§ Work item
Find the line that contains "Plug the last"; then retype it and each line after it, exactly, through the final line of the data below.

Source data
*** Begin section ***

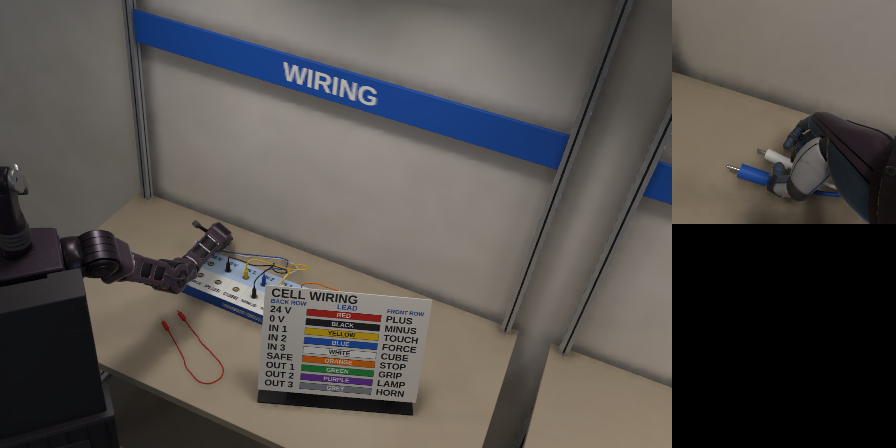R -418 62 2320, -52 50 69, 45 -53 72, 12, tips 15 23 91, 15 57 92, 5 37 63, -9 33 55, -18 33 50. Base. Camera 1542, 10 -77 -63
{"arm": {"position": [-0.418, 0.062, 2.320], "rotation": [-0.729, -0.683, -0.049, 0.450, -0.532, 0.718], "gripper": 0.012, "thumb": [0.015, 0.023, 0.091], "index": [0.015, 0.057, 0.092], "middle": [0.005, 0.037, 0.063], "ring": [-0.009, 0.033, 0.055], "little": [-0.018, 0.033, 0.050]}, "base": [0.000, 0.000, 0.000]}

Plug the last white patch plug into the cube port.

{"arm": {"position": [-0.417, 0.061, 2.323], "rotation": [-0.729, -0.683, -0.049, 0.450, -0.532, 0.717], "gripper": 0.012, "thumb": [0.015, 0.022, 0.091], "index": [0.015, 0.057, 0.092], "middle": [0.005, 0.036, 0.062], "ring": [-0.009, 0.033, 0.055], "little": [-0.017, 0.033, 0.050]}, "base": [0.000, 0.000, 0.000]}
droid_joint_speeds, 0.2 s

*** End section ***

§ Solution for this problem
Plug the last white patch plug into the cube port.

{"arm": {"position": [-0.417, 0.061, 2.323], "rotation": [-0.729, -0.683, -0.049, 0.450, -0.532, 0.717], "gripper": 0.012, "thumb": [0.015, 0.022, 0.091], "index": [0.015, 0.057, 0.092], "middle": [0.005, 0.036, 0.062], "ring": [-0.009, 0.033, 0.055], "little": [-0.017, 0.033, 0.050]}, "base": [0.000, 0.000, 0.000]}
droid_joint_speeds, 0.2 s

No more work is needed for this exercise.